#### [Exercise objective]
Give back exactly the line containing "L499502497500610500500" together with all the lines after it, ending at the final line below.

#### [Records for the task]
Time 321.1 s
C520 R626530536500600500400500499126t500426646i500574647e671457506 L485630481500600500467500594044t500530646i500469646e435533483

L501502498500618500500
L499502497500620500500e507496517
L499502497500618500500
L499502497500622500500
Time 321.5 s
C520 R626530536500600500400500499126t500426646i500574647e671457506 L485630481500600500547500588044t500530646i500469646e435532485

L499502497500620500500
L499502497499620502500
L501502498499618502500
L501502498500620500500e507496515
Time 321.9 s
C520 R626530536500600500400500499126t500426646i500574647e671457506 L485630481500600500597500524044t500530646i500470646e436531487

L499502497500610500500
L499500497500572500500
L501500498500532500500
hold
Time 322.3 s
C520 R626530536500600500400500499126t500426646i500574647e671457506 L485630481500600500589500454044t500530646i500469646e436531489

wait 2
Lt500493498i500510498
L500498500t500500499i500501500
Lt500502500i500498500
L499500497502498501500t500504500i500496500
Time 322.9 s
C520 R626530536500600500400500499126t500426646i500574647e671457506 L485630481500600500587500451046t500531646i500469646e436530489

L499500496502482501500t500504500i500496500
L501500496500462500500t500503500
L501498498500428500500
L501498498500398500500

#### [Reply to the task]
L499502497500610500500
L499500497500572500500
L501500498500532500500
hold
Time 322.3 s
C520 R626530536500600500400500499126t500426646i500574647e671457506 L485630481500600500589500454044t500530646i500469646e436531489

wait 2
Lt500493498i500510498
L500498500t500500499i500501500
Lt500502500i500498500
L499500497502498501500t500504500i500496500
Time 322.9 s
C520 R626530536500600500400500499126t500426646i500574647e671457506 L485630481500600500587500451046t500531646i500469646e436530489

L499500496502482501500t500504500i500496500
L501500496500462500500t500503500
L501498498500428500500
L501498498500398500500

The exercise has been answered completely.